U.S. Drought Conditions as of August 7, 2012 |
We’ve been hearing from environmentalists and climatologists that we have to do something now about carbon emissions, if we want to prevent the worst effects of global warming from occurring. Recent events around the United States, however, indicate that we are already seeing some of the extreme predictions about climate change come true:
· This summer has been one of the hottest on
record and is part of a larger warming trend happening all around the country. It has been reported that the Northern
Hemisphere has just recorded its 327th consecutive month in which
temperatures exceeded 20th century averages.
· This year we had the fourth warmest winter on
record, with record shattering temperatures in March and June 2012.

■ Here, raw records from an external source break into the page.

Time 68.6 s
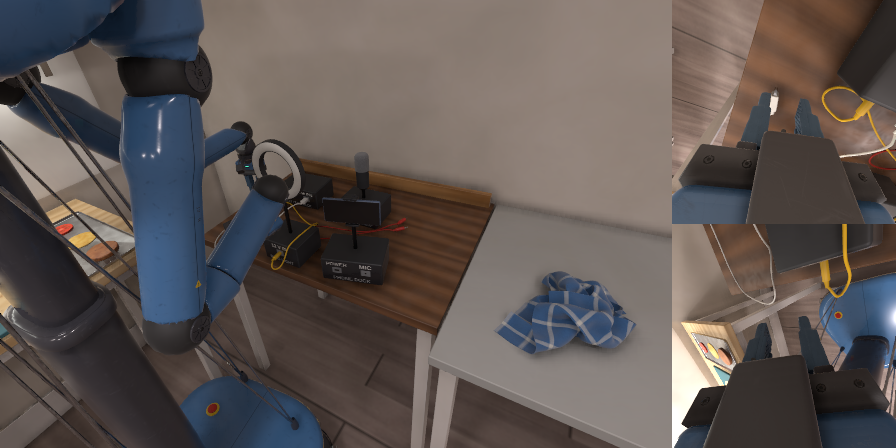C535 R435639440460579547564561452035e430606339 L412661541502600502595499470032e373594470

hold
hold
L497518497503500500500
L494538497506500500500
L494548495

· The drought that we have been experiencing this
summer is also one of the worst on record. In fact, droughts that were once
a rarity are becoming much more frequent and severe, and probably will become
the norm in the United States in the future.
· This year's crop yields are down by 13 percent and
river flow has been reduced by up to 50% in some places as a result of drought
conditions. The consequences of this will almost certainly be higher prices for
food and stress placed upon our water resources.
· Wildfires have occurred in Colorado and other
Western states and are also predicted to become more common in the future.
If this isn’t a wake-up call to all of us that we need to
take concrete steps now to move from a
fossil fuel economy to a more renewable one, limit our consumption, and generally
change the way we live and do business in the United States, then, as a
species, we are probably beyond redemption.
I also hope that those individuals, who, through ignorance
or slave-like devotion to conservative ideology, continue to perpetuate the lie
that climate change is an illusion, will experience an intellectual and moral
awakening after what we’ve experienced this summer all around the country.
These are the facts:
(1) Climate change is happening, (2) our selfish human habits are
responsible for it, and (3) the results, if we don’t act collectively, will be
dire for us and for future generations. End of story.
The time for debate and obstruction is over. The time for action is NOW.